I have the code below to get the length of the parameter, but I am trying to now have that calculation be correct for each record, as they way I have it set now would set it the same value for each record - I looked into pandas window functions https://pandas.pydata.org/docs/user_guide/window.html but am having trouble getting to the correct outcome.
response = response.json()
df = pd.json_normalize(response['items'])
df['calcfield'] = len(df["events"].iloc[0][0].get('parameters'))
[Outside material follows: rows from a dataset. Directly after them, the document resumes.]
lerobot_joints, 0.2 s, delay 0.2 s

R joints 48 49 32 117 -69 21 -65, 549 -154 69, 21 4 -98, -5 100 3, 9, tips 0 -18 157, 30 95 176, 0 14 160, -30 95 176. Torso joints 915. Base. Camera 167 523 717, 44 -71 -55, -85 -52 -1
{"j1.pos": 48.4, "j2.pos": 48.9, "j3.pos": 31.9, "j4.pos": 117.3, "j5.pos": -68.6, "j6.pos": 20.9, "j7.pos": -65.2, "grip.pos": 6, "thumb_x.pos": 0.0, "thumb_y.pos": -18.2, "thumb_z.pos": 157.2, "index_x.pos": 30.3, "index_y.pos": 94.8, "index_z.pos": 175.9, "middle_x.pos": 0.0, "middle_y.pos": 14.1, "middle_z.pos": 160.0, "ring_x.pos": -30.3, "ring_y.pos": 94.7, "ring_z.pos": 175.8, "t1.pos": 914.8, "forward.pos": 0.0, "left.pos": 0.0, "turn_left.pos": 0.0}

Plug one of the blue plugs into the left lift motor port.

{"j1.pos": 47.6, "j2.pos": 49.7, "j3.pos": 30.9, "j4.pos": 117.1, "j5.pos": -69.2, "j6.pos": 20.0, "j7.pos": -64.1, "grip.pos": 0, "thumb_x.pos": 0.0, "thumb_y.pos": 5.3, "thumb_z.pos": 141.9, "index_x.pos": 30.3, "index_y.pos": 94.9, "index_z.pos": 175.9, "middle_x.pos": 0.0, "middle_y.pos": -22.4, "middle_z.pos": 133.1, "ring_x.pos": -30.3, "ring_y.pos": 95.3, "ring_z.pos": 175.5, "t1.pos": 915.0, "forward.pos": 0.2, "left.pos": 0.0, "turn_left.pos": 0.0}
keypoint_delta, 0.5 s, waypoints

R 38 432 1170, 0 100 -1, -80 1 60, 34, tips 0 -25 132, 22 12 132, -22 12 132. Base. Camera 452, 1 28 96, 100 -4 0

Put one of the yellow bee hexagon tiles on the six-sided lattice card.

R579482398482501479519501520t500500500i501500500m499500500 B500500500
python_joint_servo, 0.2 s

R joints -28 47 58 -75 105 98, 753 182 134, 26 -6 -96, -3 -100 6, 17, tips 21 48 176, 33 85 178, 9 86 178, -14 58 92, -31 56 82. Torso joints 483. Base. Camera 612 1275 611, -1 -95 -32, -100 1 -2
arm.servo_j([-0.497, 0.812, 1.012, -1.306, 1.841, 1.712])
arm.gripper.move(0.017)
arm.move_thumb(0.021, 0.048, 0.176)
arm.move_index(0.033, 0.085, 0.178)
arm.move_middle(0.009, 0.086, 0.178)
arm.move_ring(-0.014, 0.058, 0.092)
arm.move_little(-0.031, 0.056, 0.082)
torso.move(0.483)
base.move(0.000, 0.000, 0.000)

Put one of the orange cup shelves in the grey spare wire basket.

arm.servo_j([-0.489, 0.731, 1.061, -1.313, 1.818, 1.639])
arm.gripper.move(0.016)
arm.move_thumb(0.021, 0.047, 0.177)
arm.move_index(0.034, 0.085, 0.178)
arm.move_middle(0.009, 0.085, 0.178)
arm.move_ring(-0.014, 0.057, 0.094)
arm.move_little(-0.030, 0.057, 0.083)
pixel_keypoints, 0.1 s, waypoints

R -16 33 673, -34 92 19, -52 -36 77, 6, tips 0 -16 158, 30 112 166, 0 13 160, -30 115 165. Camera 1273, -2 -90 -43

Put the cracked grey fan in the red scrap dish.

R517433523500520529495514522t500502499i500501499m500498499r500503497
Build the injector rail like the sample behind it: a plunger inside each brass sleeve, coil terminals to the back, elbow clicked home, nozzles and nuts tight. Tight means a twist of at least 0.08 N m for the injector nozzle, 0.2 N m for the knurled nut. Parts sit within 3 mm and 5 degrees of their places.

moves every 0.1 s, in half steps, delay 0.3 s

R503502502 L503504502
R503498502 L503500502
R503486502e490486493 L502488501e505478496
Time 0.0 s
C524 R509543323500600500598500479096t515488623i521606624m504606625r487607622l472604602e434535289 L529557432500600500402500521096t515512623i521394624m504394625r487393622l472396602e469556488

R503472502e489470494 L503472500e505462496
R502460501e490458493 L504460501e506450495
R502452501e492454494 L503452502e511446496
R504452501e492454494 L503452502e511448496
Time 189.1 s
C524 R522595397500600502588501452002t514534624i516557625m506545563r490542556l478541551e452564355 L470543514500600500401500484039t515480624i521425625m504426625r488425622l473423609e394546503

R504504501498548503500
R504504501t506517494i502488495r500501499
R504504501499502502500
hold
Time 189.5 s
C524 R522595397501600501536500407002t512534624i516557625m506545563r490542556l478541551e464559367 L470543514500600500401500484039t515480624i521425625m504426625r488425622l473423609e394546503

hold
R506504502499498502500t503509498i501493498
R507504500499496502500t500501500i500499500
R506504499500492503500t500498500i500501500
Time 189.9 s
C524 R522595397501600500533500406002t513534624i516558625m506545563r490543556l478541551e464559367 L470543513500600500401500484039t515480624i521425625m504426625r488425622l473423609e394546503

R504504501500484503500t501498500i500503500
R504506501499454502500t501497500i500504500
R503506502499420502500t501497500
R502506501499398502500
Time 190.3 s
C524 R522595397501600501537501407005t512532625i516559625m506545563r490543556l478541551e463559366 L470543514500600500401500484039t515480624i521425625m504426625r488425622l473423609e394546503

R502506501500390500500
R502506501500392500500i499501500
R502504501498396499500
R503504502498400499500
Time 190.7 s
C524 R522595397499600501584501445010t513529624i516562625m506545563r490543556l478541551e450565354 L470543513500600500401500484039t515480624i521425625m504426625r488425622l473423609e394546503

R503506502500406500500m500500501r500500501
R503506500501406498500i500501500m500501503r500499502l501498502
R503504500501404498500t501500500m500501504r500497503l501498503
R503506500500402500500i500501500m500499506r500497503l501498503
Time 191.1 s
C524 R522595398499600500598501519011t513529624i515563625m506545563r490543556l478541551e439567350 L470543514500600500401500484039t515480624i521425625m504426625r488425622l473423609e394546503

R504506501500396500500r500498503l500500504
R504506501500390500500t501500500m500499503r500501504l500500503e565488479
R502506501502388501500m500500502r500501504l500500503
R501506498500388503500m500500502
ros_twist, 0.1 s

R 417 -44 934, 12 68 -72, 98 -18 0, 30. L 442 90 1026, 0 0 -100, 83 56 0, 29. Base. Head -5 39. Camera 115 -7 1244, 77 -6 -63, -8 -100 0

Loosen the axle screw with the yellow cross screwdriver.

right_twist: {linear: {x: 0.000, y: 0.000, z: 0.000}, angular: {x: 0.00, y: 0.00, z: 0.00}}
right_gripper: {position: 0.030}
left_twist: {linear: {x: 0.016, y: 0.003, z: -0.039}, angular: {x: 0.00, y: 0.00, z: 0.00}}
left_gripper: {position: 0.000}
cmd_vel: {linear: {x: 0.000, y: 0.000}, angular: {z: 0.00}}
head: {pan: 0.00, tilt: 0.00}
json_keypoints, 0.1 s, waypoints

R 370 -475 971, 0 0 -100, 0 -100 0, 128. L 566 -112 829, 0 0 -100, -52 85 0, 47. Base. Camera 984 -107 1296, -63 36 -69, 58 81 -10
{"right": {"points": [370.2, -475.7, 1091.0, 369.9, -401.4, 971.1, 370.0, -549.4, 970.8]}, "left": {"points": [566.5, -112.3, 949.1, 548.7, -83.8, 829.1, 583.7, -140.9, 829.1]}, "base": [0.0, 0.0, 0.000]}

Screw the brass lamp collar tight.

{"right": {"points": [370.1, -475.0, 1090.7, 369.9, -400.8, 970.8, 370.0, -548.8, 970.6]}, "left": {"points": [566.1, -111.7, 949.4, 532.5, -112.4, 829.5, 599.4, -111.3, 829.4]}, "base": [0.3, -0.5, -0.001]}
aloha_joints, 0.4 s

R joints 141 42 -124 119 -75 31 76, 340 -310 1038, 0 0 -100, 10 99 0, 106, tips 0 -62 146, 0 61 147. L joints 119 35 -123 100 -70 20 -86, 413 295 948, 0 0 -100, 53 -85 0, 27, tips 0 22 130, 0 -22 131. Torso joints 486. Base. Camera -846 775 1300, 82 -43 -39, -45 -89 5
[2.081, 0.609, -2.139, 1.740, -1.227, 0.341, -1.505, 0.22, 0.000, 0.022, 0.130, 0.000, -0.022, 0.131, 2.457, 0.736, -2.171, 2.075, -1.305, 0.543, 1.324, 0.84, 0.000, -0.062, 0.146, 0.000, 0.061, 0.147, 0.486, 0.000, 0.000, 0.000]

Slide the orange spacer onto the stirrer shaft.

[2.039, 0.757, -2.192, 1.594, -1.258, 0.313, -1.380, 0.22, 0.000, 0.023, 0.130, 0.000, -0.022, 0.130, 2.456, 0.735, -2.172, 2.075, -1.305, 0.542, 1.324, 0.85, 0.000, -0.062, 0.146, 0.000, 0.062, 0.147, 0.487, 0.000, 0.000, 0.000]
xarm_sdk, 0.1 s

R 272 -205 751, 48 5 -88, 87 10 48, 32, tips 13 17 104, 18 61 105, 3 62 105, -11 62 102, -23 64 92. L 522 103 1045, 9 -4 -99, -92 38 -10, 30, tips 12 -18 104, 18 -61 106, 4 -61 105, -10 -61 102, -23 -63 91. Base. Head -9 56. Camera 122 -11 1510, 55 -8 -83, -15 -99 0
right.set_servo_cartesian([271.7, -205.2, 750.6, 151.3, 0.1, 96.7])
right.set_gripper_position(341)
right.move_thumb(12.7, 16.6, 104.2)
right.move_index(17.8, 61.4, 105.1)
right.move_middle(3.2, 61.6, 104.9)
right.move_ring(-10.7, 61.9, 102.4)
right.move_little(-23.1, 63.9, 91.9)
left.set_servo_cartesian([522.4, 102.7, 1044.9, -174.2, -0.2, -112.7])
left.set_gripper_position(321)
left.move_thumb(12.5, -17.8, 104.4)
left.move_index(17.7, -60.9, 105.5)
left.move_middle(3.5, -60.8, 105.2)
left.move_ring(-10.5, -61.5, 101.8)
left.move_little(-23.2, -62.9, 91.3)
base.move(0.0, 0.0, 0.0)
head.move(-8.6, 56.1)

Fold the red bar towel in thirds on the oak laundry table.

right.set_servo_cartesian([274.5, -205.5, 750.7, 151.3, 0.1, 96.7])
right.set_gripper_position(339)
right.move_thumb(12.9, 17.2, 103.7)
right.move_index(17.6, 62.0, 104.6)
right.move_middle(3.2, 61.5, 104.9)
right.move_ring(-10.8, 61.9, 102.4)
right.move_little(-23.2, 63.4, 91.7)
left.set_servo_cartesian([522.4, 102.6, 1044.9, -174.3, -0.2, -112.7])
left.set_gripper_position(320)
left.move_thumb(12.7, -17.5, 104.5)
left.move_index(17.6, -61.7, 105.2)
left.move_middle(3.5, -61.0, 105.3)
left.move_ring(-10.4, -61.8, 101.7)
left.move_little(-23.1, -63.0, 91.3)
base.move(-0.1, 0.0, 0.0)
the output of df['arrayfield'] is below:
[
{
"type":"auth",
"name":"activity",
"parameters":[
{
"name":"api_name",
"value":"admin"
},
{
"name":"method_name",
"value":"directory.users.list"
},
{
"name":"client_id",
"value":"722230783769-dsta4bi9fkom72qcu0t34aj3qpcoqloq.apps.googleusercontent.com"
},
{
"name":"num_response_bytes",
"intValue":"7158"
},
{
"name":"product_bucket",
"value":"GSUITE_ADMIN"
},
{
"name":"app_name",
"value":"Untitled project"
},
{
"name":"client_type",
"value":"WEB"
}
]
}
] }, {
"kind":"admin#reports#activity",
"id":{
"time":"2022-05-05T23:58:48.914Z",
"uniqueQualifier":"-4002873813067783265",
"applicationName":"token",
"customerId":"C02f6wppb"
},
"etag":"\"5T53xK7dpLei95RNoKZd9uz5Xb8LJpBJb72fi2HaNYM/9DTdB8t7uixvUbjo4LUEg53_gf0\"",
"actor":{
"email":"nancy.admin#hyenacapital.net",
"profileId":"100230688039070881323"
},
"ipAddress":"54.80.168.30",
"events":[
{
"type":"auth",
"name":"activity",
"parameters":[
{
"name":"api_name",
"value":"gmail"
},
{
"name":"method_name",
"value":"gmail.users.messages.list"
},
{
"name":"client_id",
"value":"927538837578.apps.googleusercontent.com"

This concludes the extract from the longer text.